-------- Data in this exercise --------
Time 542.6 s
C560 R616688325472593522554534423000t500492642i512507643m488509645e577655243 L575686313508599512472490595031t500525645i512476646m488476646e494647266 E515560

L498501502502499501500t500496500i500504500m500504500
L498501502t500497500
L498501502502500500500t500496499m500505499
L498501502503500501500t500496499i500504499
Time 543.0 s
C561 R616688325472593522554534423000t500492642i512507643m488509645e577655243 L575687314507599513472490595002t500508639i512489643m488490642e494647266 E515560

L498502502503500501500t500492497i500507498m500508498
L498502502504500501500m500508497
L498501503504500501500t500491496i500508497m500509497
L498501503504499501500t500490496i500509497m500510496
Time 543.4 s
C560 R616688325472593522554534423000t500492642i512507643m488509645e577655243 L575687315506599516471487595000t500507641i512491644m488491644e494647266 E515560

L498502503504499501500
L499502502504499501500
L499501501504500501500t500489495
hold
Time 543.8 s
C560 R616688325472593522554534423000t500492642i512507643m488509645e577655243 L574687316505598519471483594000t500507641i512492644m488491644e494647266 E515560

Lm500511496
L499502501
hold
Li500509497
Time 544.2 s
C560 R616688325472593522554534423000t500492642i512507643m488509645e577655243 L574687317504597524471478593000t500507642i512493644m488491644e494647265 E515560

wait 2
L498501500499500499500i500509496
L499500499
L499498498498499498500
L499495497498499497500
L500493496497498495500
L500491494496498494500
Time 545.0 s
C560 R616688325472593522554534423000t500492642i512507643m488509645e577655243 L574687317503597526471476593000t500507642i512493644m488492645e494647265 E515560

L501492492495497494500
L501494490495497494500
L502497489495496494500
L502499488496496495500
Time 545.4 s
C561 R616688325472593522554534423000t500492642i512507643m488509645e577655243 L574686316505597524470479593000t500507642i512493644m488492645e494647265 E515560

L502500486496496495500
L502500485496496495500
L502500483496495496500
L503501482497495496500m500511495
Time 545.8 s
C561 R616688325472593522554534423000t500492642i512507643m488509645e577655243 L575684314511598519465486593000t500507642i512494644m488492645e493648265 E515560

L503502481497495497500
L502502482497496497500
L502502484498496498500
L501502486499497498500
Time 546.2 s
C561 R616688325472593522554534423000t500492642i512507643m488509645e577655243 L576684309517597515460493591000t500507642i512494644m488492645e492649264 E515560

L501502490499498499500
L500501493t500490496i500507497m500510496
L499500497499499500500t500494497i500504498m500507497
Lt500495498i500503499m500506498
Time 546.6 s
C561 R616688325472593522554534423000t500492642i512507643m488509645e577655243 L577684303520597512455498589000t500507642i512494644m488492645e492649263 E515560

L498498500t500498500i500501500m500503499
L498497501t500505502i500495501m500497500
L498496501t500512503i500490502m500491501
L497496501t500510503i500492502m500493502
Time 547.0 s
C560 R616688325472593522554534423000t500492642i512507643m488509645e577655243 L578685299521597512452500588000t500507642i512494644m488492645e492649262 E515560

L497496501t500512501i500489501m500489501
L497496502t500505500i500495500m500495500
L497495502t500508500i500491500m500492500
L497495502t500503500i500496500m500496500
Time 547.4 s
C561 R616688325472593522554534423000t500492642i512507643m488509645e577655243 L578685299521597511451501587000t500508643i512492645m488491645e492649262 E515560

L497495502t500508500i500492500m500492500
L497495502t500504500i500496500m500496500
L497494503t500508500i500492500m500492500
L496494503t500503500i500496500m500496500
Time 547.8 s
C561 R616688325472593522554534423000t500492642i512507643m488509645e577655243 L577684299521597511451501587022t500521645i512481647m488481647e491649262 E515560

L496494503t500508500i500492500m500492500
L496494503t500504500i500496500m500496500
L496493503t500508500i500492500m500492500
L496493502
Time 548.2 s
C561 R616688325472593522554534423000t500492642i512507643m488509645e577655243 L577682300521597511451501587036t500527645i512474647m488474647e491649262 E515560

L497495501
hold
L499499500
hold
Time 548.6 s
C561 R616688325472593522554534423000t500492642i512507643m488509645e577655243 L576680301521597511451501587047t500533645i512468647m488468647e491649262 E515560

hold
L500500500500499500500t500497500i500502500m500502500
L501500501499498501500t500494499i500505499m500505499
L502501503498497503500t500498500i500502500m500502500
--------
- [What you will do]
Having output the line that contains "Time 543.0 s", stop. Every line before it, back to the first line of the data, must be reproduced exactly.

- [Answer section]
Time 542.6 s
C560 R616688325472593522554534423000t500492642i512507643m488509645e577655243 L575686313508599512472490595031t500525645i512476646m488476646e494647266 E515560

L498501502502499501500t500496500i500504500m500504500
L498501502t500497500
L498501502502500500500t500496499m500505499
L498501502503500501500t500496499i500504499
Time 543.0 s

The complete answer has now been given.